Посреди усеянного звездами пространства Роберт увидел собрание мужей, облаченных в дорогие одежды богатых негоциантов. Они двигались в торжественном, размеренном танце, ступая босыми ступнями по сверкающему металлическому настилу. Они ступали след в след друг другу, и, когда поднимали при шаге ногу, можно было увидеть, что настил, по которому они ходили, водя свой хоровод, состоял из блестящих ножей, торчавших остриями вверх. Иногда тот или другой наклонялся и проводил по лезвию, пробуя, насколько оно остро, листом бумаги, который разрезался пополам. Но их ступням этот настил из многочисленных ножей как будто не причинял страданий, и длинные языки пламени, бившие им в лицо, казалось, были им не страшны.
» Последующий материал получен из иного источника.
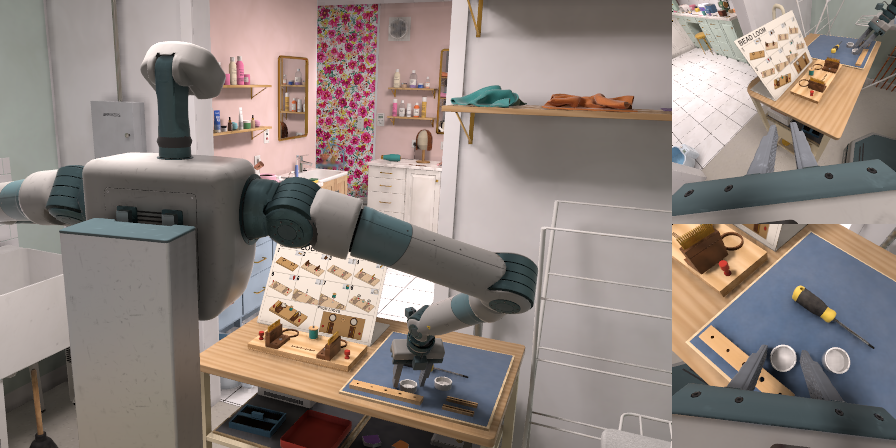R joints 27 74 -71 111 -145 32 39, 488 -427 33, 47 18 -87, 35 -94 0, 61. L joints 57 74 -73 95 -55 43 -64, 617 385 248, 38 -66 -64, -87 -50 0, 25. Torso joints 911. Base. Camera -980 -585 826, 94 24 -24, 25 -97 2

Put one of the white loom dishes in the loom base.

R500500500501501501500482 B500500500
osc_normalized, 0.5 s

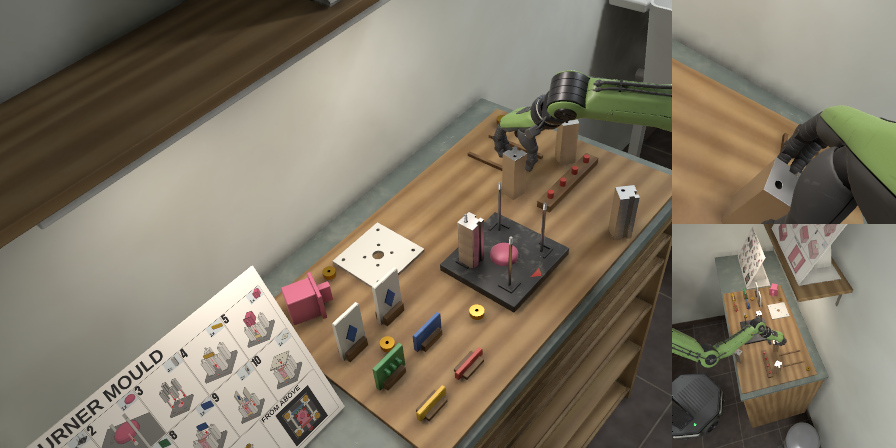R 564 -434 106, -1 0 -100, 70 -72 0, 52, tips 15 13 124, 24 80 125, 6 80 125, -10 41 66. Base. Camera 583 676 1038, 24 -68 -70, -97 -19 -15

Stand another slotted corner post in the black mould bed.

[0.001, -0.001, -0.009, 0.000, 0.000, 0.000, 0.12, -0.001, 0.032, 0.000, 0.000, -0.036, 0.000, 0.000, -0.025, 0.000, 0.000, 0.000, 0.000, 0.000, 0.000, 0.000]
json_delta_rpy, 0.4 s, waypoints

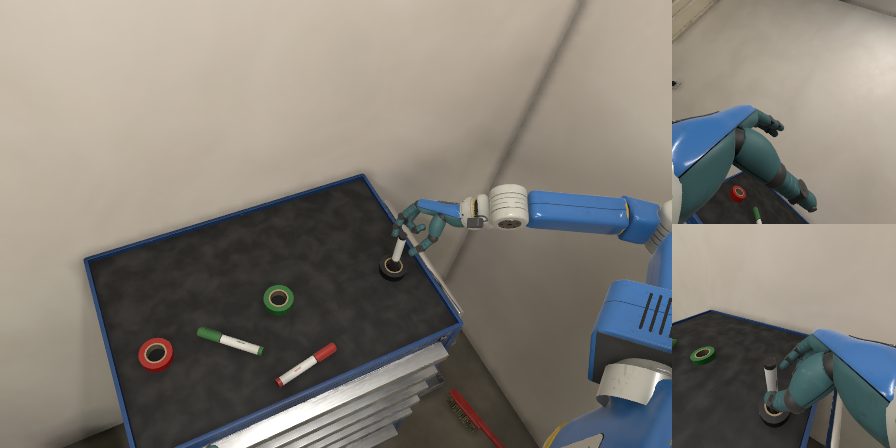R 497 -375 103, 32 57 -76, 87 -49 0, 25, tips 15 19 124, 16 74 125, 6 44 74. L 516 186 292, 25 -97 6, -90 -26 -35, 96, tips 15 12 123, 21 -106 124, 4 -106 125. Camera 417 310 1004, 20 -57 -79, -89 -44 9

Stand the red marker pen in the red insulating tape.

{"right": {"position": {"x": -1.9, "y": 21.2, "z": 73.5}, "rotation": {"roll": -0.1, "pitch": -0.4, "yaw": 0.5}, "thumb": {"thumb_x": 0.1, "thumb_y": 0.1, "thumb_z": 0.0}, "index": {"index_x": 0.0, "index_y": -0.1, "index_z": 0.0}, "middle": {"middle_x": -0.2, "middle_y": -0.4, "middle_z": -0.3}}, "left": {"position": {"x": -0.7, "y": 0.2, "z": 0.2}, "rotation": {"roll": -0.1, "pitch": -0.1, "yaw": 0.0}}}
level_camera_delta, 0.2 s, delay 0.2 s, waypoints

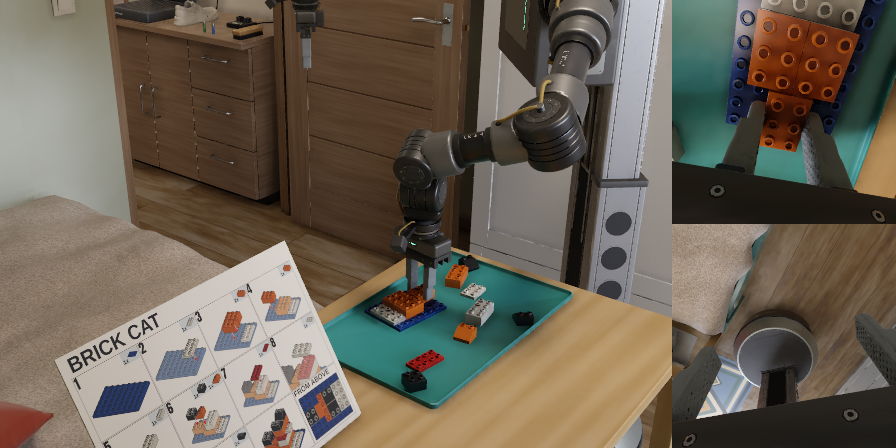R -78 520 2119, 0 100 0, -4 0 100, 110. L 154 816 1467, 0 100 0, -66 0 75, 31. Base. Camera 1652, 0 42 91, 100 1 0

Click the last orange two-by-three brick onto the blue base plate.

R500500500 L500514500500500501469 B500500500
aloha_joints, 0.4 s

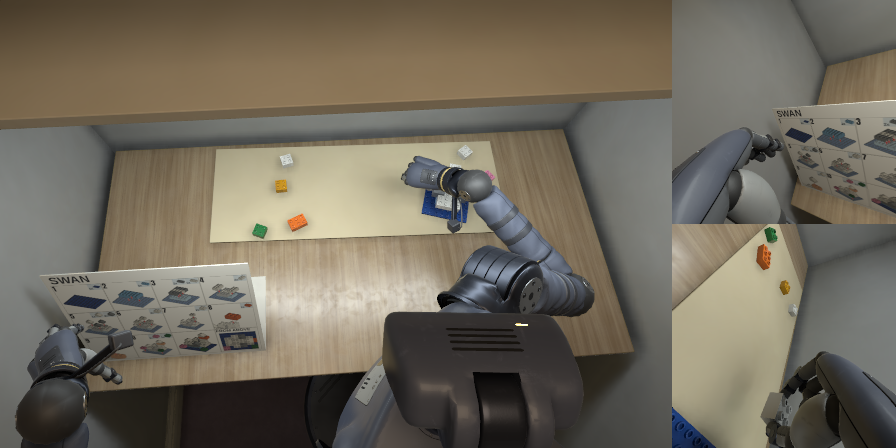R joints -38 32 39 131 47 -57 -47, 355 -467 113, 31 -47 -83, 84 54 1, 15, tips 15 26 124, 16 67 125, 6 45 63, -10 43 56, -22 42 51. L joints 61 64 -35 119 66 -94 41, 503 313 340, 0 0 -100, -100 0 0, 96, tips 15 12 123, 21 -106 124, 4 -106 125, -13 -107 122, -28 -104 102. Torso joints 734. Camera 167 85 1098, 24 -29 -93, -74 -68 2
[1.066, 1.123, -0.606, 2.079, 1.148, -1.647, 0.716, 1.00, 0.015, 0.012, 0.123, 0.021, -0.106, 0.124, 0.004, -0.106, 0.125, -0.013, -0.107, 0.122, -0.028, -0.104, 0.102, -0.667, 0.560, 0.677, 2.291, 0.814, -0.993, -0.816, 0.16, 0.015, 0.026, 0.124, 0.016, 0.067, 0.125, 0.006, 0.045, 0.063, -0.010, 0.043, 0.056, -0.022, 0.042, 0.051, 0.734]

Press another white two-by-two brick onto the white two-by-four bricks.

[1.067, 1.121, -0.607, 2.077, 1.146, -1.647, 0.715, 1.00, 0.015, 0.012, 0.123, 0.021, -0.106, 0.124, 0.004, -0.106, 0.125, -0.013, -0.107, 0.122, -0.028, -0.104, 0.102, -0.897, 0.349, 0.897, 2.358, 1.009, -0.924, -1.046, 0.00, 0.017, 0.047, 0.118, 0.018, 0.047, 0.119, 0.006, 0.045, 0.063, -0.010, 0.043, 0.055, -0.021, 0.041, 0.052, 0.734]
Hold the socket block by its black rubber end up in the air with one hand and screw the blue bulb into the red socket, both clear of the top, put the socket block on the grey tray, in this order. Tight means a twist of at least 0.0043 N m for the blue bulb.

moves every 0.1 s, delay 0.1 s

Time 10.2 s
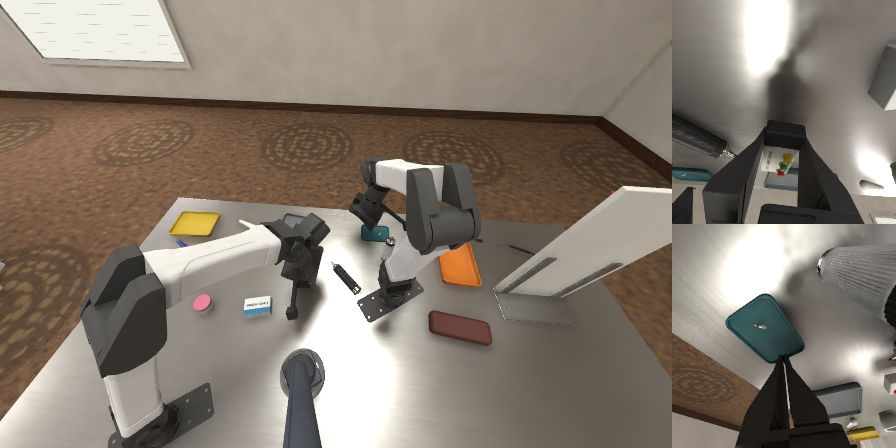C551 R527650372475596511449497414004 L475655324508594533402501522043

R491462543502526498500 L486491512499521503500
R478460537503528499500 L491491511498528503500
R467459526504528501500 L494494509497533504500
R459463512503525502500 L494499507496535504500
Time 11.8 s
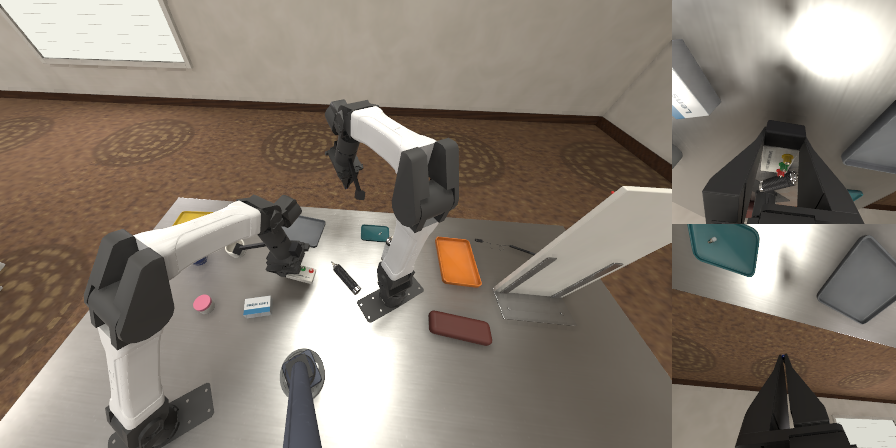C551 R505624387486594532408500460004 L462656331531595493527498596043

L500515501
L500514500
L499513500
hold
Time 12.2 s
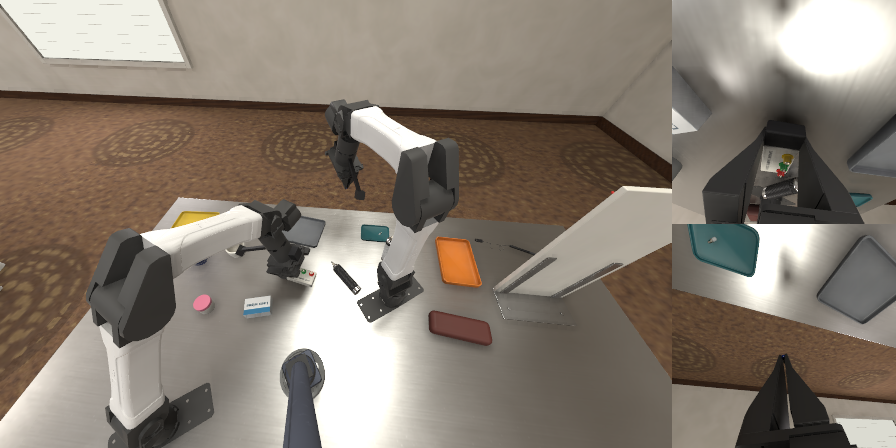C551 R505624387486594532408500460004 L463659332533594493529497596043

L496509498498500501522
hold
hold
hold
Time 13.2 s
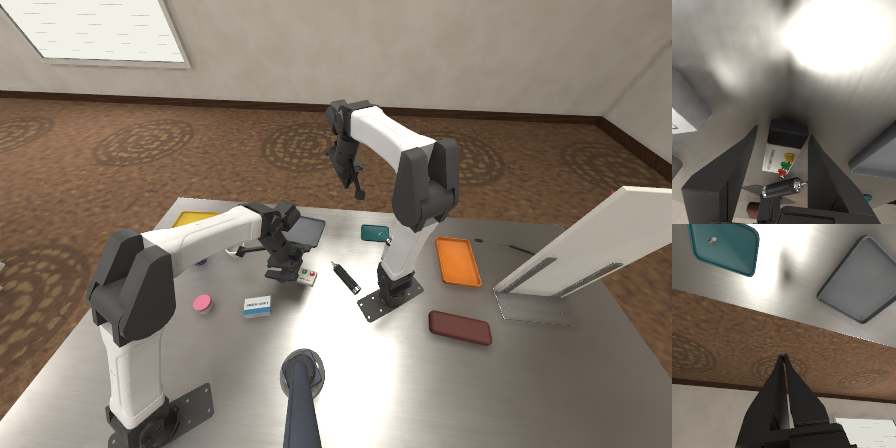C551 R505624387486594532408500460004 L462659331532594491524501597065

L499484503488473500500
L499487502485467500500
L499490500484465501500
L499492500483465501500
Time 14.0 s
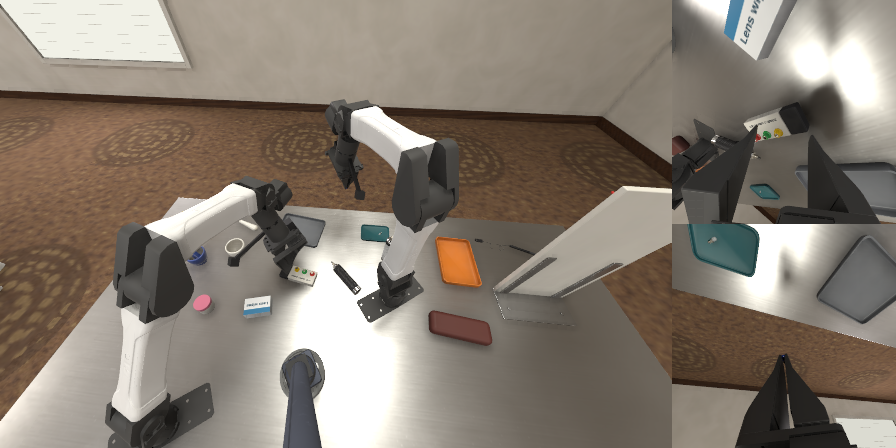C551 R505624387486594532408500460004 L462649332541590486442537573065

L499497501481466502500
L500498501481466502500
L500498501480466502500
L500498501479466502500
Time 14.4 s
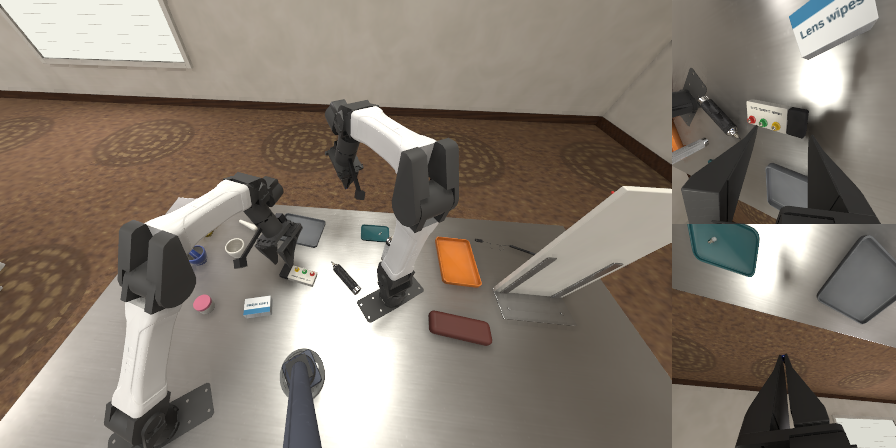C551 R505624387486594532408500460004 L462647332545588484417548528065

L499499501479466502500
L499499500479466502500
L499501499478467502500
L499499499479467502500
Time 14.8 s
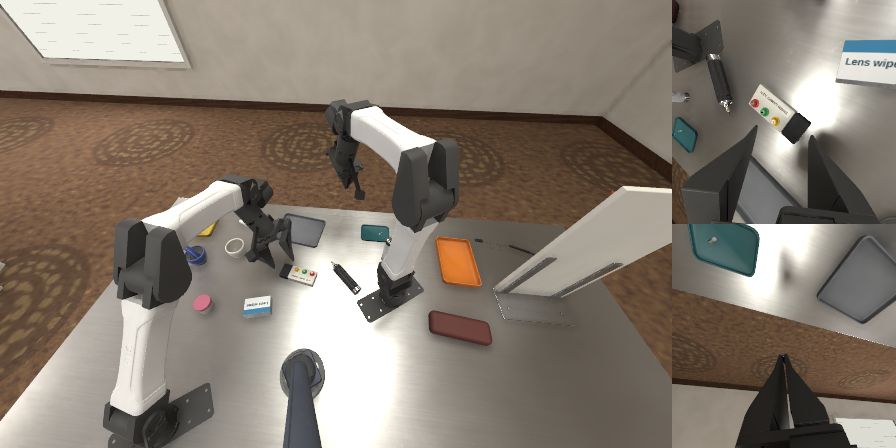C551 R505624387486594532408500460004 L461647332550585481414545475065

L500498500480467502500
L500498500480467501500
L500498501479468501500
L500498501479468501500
Их взгляды были устремлены внутрь себя; они склоняли головы и улыбались в ответ своим мыслям. Под ногами у них не было твердой опоры, но воздух, казалось, служил им лучше любого другого надежного основания.
Они протягивали руки в сумрак ночи и ловили звезды, как будто играли в мяч; словно звездный дождь, сыпались из их ладоней искры метеоров, и нити жизни протягивались от одного мира планет к другому.
Это были Тридцать три хранителя мира, Тридцать три хранителя золотых весов, которые, как он уже знал от Мастера Магуса, обозревали из горного замка Префекта движение человечества. Вот они прервали свой торжественный танец и игру в звезды, в которую их вовлекло божественное веселье, и вернулись, почерпнув новые силы из мироздания, в помещение с купольным сводом, где колебались плоские чаши мировых весов, невидимыми нитями связанные с бесконечным пространством.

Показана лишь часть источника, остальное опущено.